Спустя многие годы царь отправился в странствие. Он питался подаянием, которое выпрашивал по пути. Странствуя таким образом, он решил навестить свое бывшее царство. Жители этого царства узнали в нем своего бывшего царя, но он не желал, чтобы они выказывали ему свое почтение. Он хотел оставаться обыкновенным бродягой. Наконец он пришел к своему бывшему дворцу и стал неподалеку просить подаяния. Слуги, узнав его, хотели выразить ему свое почтение, но царь не позволил им сделать это. Он взял у них немного еды и ушел.
Так он странствовал и жил подаянием, стремясь уничтожить свое эго. Однажды он забрел в страну, царь которой недавно скончался, не оставив наследника. По традиции этой страны в таких случаях наряжают слона, дают ему гирлянду цветов и отпускают на волю. Тот, кому слон наденет на шею гирлянду, становится новым царем. В тот раз слон избрал короля-нищего. Царь не хотел принимать на себя обязанности правителя в этом новом царстве, но жители страны вынудили его, и он вступил на трон.

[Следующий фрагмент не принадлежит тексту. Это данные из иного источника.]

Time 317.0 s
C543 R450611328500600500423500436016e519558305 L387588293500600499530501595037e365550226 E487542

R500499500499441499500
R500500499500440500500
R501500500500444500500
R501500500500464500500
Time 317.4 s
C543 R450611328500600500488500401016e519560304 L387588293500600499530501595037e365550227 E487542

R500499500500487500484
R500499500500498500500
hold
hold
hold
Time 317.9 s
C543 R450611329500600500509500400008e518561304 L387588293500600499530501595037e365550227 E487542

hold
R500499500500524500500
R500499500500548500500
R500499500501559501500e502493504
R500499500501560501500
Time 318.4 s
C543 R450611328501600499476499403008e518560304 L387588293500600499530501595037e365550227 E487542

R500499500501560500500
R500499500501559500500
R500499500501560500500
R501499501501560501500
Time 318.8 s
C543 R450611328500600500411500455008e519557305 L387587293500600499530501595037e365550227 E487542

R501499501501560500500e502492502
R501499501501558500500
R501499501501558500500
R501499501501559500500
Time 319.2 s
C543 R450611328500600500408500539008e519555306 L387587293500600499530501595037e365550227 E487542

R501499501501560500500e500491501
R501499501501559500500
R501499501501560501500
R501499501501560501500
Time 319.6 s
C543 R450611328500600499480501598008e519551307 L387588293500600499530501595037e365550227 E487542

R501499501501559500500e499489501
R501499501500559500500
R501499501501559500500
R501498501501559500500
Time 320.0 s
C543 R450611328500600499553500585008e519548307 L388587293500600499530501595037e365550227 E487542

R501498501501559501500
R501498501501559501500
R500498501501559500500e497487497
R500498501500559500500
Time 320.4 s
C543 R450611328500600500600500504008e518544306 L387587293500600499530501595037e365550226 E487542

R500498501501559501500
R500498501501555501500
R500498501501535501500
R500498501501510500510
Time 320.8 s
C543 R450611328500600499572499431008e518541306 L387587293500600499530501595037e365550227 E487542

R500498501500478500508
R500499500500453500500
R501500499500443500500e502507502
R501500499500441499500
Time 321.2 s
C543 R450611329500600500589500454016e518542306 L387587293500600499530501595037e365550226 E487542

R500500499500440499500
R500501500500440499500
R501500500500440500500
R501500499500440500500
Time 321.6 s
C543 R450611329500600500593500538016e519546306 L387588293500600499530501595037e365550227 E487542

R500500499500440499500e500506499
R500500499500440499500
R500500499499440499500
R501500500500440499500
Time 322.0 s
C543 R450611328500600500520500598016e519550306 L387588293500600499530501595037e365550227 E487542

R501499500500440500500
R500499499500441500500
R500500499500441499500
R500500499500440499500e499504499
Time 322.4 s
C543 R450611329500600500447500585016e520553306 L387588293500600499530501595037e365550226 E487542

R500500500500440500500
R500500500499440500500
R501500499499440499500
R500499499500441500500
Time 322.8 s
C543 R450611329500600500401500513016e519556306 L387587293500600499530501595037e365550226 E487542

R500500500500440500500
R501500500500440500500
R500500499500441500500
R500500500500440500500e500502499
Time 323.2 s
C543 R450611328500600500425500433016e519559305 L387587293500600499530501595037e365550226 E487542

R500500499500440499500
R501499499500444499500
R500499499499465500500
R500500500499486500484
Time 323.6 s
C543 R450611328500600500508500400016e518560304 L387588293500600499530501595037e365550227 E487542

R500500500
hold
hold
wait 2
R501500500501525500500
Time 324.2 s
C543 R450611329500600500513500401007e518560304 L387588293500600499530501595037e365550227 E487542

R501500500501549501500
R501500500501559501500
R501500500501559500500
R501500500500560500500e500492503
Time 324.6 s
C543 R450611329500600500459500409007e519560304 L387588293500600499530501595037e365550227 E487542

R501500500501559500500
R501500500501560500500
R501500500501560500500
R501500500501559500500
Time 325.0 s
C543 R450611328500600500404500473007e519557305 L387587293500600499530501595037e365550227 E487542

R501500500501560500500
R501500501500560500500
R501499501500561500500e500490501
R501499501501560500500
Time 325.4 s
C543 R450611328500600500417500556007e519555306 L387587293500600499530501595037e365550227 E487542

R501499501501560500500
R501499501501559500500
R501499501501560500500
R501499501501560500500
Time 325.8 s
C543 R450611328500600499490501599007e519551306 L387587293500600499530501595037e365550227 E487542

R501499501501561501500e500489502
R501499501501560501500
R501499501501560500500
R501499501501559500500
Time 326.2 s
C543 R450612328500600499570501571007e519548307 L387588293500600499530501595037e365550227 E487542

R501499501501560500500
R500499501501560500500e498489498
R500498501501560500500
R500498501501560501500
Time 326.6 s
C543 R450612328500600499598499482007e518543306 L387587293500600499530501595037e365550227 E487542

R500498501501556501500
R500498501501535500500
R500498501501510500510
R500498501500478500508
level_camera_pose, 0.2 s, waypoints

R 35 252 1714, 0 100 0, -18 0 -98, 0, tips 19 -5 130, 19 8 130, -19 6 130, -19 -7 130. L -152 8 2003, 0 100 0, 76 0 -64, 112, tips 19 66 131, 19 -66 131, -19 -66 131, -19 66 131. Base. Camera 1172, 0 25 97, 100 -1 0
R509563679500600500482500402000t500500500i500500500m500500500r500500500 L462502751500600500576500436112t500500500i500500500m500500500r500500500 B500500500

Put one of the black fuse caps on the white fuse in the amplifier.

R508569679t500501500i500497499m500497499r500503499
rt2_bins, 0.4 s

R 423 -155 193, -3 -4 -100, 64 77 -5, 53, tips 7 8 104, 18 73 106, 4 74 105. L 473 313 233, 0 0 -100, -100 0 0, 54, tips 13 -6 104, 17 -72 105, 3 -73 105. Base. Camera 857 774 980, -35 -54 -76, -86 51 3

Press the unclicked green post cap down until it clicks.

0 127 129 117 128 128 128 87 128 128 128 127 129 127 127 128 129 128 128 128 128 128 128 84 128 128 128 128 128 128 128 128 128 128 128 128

Тем временем царь, которому он отдал свое царство, тоже умер, не оставив наследника. К нашему царю явилась делегация и стала упрашивать стать и их царем. Он согласился и стал править двумя царствами. Но теперь он был другим. Раньше, правя царством, он считал себя великим человеком и великим правителем. Тогда его эго было огромным. Теперь же, вернувшись после совершения тапаса, он уже знал, что он – ничто, что царством правит сам Бог и что он, царь, – всего лишь инструмент в Его руках. Благодаря этой перемене оба царства стали еще более процветающими, чем раньше».
Так как я и мои братья получили так много от общения с Бхагаваном, мы стали призывать и других ехать в Тируваннамалай и получать даршан Бхагавана. Не всегда, однако, нам сопутствовал успех. Однажды мы убедили одного нашего приятеля поехать на даршан к Бхагавану. Вернувшись, он сказал нам: «К какому негодному свами вы меня отправили! Я думал, он почитает божеств, а он в день Экадаши резал лук[12]!»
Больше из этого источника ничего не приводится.